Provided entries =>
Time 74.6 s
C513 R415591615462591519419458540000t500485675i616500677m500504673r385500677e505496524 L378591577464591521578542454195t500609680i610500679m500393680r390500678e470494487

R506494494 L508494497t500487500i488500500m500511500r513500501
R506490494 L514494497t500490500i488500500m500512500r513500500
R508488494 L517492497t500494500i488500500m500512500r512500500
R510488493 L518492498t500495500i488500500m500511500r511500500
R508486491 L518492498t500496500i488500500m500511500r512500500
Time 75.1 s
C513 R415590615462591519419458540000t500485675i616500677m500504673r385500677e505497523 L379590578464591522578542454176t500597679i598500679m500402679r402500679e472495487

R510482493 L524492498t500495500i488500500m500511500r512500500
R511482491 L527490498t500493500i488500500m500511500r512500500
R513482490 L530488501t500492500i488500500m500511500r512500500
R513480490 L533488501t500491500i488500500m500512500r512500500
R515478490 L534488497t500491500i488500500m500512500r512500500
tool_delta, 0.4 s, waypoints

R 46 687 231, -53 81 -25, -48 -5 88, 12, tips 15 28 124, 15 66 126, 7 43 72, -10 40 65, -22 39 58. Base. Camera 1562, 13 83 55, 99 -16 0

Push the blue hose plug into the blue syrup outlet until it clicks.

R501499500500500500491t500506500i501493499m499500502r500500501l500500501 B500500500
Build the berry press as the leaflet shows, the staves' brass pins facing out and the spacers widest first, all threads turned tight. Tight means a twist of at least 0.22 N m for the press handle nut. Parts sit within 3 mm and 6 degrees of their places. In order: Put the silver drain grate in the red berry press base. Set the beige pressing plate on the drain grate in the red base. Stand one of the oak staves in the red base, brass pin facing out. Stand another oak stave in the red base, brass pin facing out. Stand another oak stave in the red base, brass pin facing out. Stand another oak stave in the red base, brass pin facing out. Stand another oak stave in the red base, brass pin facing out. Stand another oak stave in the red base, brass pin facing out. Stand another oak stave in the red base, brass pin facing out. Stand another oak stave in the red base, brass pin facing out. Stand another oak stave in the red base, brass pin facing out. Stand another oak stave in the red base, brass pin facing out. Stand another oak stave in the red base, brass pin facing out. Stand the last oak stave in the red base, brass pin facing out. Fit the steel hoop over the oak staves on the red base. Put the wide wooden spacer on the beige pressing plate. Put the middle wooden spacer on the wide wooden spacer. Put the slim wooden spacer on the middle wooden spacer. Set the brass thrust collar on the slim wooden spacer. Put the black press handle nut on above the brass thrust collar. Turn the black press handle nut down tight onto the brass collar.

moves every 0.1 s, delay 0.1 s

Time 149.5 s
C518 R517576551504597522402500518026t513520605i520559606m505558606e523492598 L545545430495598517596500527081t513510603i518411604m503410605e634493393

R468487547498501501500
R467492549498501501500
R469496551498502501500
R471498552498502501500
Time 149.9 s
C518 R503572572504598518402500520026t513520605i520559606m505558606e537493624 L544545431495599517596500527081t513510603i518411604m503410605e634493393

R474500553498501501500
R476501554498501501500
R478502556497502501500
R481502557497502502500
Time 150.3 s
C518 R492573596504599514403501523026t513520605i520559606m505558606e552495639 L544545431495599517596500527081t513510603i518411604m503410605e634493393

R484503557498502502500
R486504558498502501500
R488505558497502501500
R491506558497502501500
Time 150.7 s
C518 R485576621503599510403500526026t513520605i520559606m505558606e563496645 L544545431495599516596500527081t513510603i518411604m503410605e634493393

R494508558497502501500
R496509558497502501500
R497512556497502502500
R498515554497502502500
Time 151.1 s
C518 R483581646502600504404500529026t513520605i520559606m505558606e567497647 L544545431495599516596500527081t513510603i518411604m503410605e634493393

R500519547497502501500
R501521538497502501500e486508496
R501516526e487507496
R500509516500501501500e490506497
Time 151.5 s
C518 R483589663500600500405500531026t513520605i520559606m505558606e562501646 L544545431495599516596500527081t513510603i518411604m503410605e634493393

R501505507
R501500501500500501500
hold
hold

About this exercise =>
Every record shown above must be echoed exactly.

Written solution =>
Time 74.6 s
C513 R415591615462591519419458540000t500485675i616500677m500504673r385500677e505496524 L378591577464591521578542454195t500609680i610500679m500393680r390500678e470494487

R506494494 L508494497t500487500i488500500m500511500r513500501
R506490494 L514494497t500490500i488500500m500512500r513500500
R508488494 L517492497t500494500i488500500m500512500r512500500
R510488493 L518492498t500495500i488500500m500511500r511500500
R508486491 L518492498t500496500i488500500m500511500r512500500
Time 75.1 s
C513 R415590615462591519419458540000t500485675i616500677m500504673r385500677e505497523 L379590578464591522578542454176t500597679i598500679m500402679r402500679e472495487

R510482493 L524492498t500495500i488500500m500511500r512500500
R511482491 L527490498t500493500i488500500m500511500r512500500
R513482490 L530488501t500492500i488500500m500511500r512500500
R513480490 L533488501t500491500i488500500m500512500r512500500
R515478490 L534488497t500491500i488500500m500512500r512500500
tool_delta, 0.4 s, waypoints

R 46 687 231, -53 81 -25, -48 -5 88, 12, tips 15 28 124, 15 66 126, 7 43 72, -10 40 65, -22 39 58. Base. Camera 1562, 13 83 55, 99 -16 0

Push the blue hose plug into the blue syrup outlet until it clicks.

R501499500500500500491t500506500i501493499m499500502r500500501l500500501 B500500500
Build the berry press as the leaflet shows, the staves' brass pins facing out and the spacers widest first, all threads turned tight. Tight means a twist of at least 0.22 N m for the press handle nut. Parts sit within 3 mm and 6 degrees of their places. In order: Put the silver drain grate in the red berry press base. Set the beige pressing plate on the drain grate in the red base. Stand one of the oak staves in the red base, brass pin facing out. Stand another oak stave in the red base, brass pin facing out. Stand another oak stave in the red base, brass pin facing out. Stand another oak stave in the red base, brass pin facing out. Stand another oak stave in the red base, brass pin facing out. Stand another oak stave in the red base, brass pin facing out. Stand another oak stave in the red base, brass pin facing out. Stand another oak stave in the red base, brass pin facing out. Stand another oak stave in the red base, brass pin facing out. Stand another oak stave in the red base, brass pin facing out. Stand another oak stave in the red base, brass pin facing out. Stand the last oak stave in the red base, brass pin facing out. Fit the steel hoop over the oak staves on the red base. Put the wide wooden spacer on the beige pressing plate. Put the middle wooden spacer on the wide wooden spacer. Put the slim wooden spacer on the middle wooden spacer. Set the brass thrust collar on the slim wooden spacer. Put the black press handle nut on above the brass thrust collar. Turn the black press handle nut down tight onto the brass collar.

moves every 0.1 s, delay 0.1 s

Time 149.5 s
C518 R517576551504597522402500518026t513520605i520559606m505558606e523492598 L545545430495598517596500527081t513510603i518411604m503410605e634493393

R468487547498501501500
R467492549498501501500
R469496551498502501500
R471498552498502501500
Time 149.9 s
C518 R503572572504598518402500520026t513520605i520559606m505558606e537493624 L544545431495599517596500527081t513510603i518411604m503410605e634493393

R474500553498501501500
R476501554498501501500
R478502556497502501500
R481502557497502502500
Time 150.3 s
C518 R492573596504599514403501523026t513520605i520559606m505558606e552495639 L544545431495599517596500527081t513510603i518411604m503410605e634493393

R484503557498502502500
R486504558498502501500
R488505558497502501500
R491506558497502501500
Time 150.7 s
C518 R485576621503599510403500526026t513520605i520559606m505558606e563496645 L544545431495599516596500527081t513510603i518411604m503410605e634493393

R494508558497502501500
R496509558497502501500
R497512556497502502500
R498515554497502502500
Time 151.1 s
C518 R483581646502600504404500529026t513520605i520559606m505558606e567497647 L544545431495599516596500527081t513510603i518411604m503410605e634493393

R500519547497502501500
R501521538497502501500e486508496
R501516526e487507496
R500509516500501501500e490506497
Time 151.5 s
C518 R483589663500600500405500531026t513520605i520559606m505558606e562501646 L544545431495599516596500527081t513510603i518411604m503410605e634493393

R501505507
R501500501500500501500
hold
hold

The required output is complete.